Итак, Солженицын — это человек-символ. Люди с таким коэффициентом общественного действия, с таким влиянием на судьбу страны и мира рождаются раз в столетие. В свое время марксисты много рассуждали о роли личности в истории. Не скажу, что СССР распался от удара Солженицына (на то были свои внутренние причины), но бывший экибастузский зек сильно поколебал его. Подобно многим другим своим современникам — разрушителям Советского Союза Солженицын вовсе не в восторге от того, что из этого получилось. Автор «Архипелага» и «Красного колеса», конечно, не пошел так далеко, как, например, Александр Зиновьев (автор едкой пародии на социализм «Зияющие высоты») или Владимир Максимов (издатель авторитетного эмигрантского журнала «Континент»), ставшие впоследствии любимыми авторами коммунистических газет «Правда» и «Советская Россия». А. Солженицын прежде всего прекрасный писатель-романист: читать его — одно удовольствие. Что касается его мысли, его собственно интеллектуальной программы, то она не во всем удачна и не всегда самостоятельна: он нередко повторяет Ивана Ильина, Ивана Солоневича и других отечественных умниц первого ряда. Однако я не стал бы называть его (заодно с И. Шафаревичем и В. Кожиновым) «авторитетом измены», как это делают некоторые публицисты журнала «Молодая гвардия». Точно так же я не стал бы зачислять его в ряды диссидентов западнического толка, как это делают члены либерального «Мемориала». Александр Солженицын — это человек Божий, которому выпала доля преобразования русской цивилизации ХХ века в некоторое другое качество. Каким она станет в будущем, мы не знаем — быть может, этого будущего, в плане утилитарно-техницистского, нарко-сексуального процветания биороботов («райское наслаждение — баунти»), управляемого квалифицированными деятелями мировой финансовой элиты, у России и совсем нет. А быть может, Россия как раз и должна уберечь мир от такого будущего.

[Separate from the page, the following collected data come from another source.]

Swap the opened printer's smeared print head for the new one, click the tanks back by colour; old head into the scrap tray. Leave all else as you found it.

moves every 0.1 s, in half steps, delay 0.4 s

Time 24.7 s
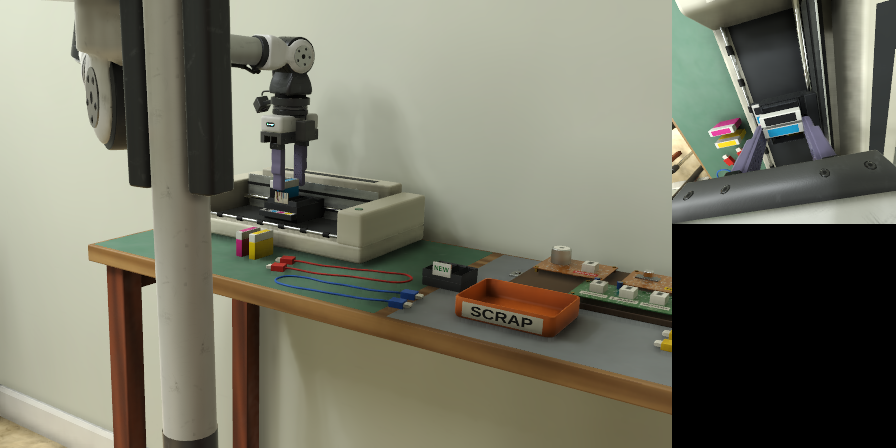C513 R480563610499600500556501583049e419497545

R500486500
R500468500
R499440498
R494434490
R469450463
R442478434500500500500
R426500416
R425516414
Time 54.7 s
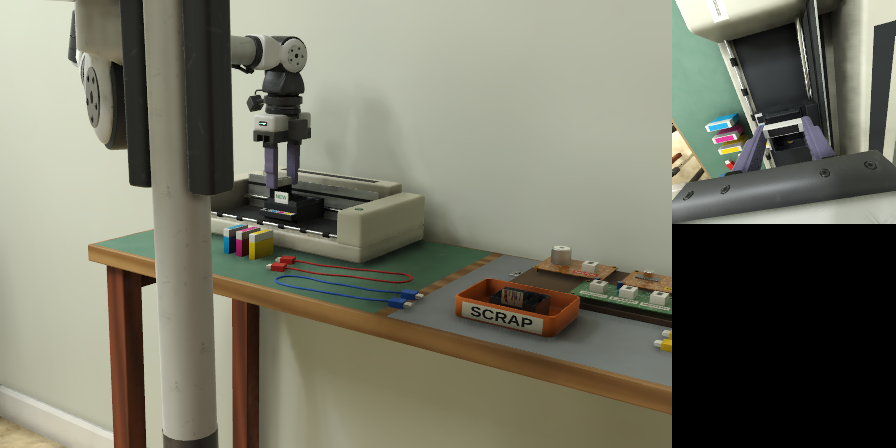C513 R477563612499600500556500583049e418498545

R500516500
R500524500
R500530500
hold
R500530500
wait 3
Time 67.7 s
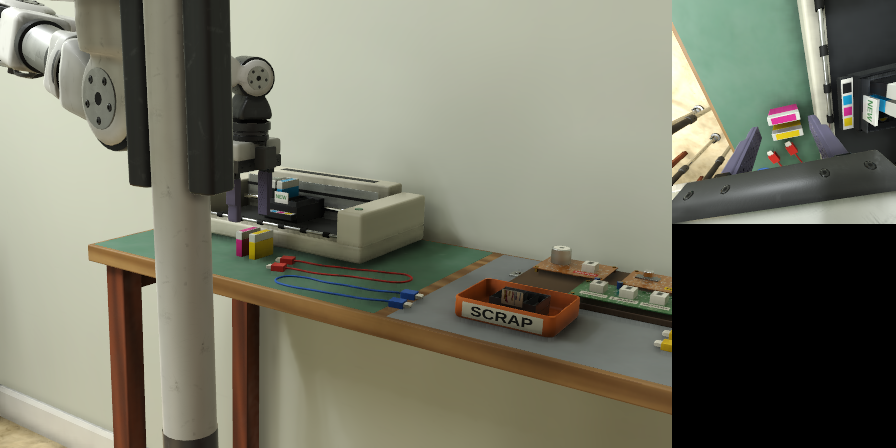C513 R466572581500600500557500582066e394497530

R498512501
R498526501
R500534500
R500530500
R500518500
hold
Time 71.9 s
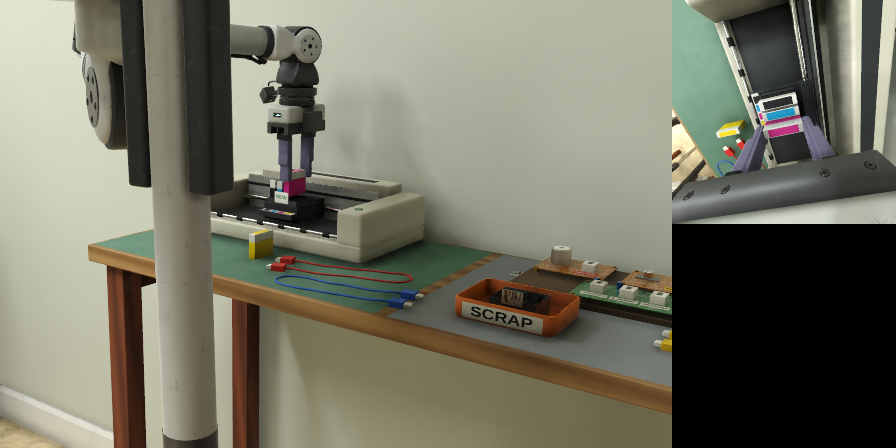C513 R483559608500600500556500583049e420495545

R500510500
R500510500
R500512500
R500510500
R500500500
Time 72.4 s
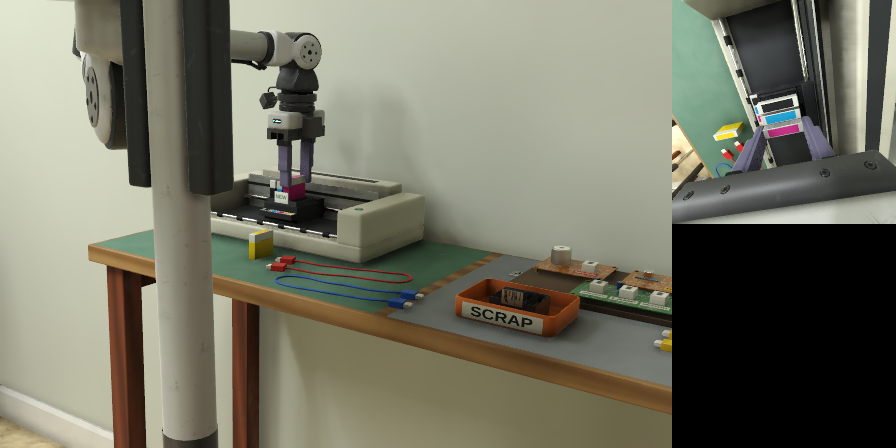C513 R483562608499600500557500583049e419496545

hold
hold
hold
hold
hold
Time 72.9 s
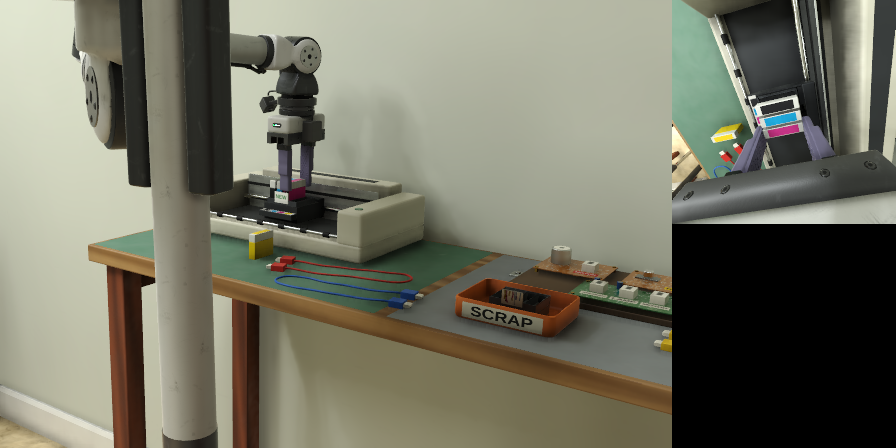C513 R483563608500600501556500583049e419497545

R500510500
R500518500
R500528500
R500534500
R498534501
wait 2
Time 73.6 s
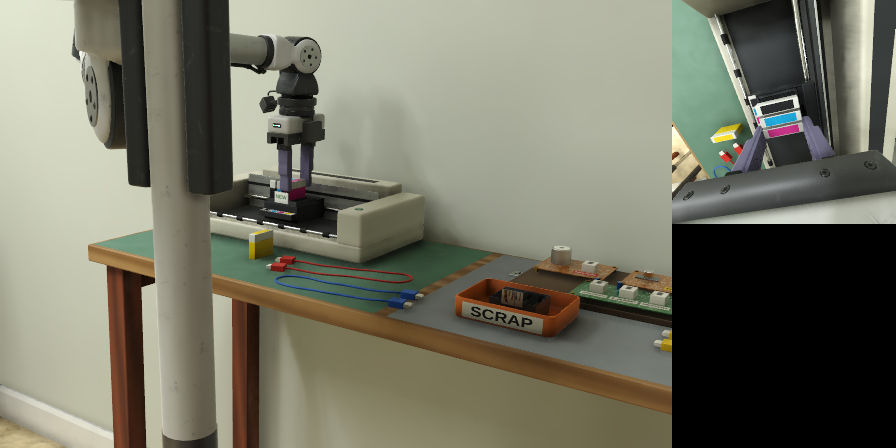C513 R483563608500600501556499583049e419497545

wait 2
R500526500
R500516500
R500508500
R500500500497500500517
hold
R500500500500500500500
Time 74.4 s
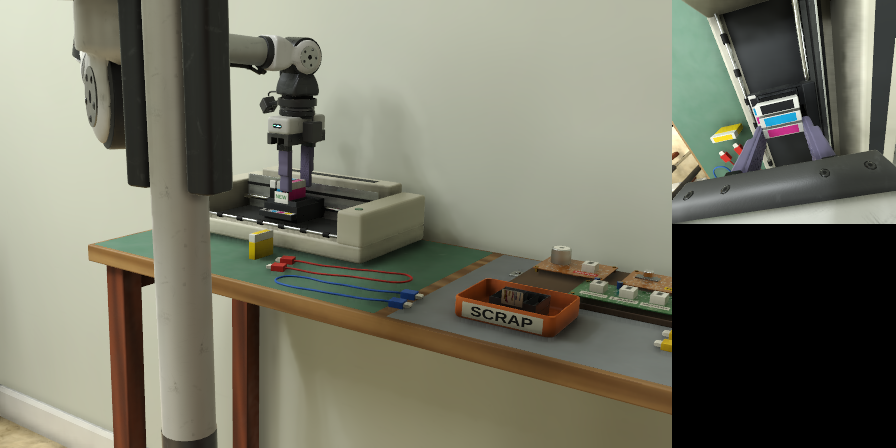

Закончу тем, с чего начал: на Солженицыне сошлись, символически перекрестились величие и грехи русского назначения и русской судьбы. Россия в 1917 году отреклась от царства и «заболела» коммунизмом, однако потом «русифицировала» его до масштабов мировой империи, но не удержала этой идеократической тяжести и рухнула в обвал, где ее уже ждали — почти 200 лет — виртуозные мастера спекулятивно-информационной закулисы. На каждый из этих поворотов отзывался Солженицын своим талантом романиста и своими посильными размышлениями. Сегодня Россия как бывшая великая держава начинает проявлять первые признаки государственного и даже духовного выздоровления, и совсем не исключено, что после физической смерти писателя-мыслителя начнется как бы новый «солженицынский ренессанс» — уж очень не хватает нам сейчас чистой духовной пищи. Непреходящая заслуга автора «Архипелага» состоит в разрушении ложной идеократии, однако при этом не следует забывать, что альтернативой ей может оказаться (и в значительной мере уже оказался) еще худший террор — диктатура мирового золота. Тогда получится поистине дьвольская шутка: метили в коммунизм, а попали в Россию. Однако мы можем утешать себя тем, что Россия дольше, чем какая-либо другая христианская страна, сохраняла веру в достижимость правды на земле и еще тем, что русский человек и при царях, и при коммунистах, и при демократах каждый день как бы заново принимает свое бытие от бога, а это значит, что он еще жив.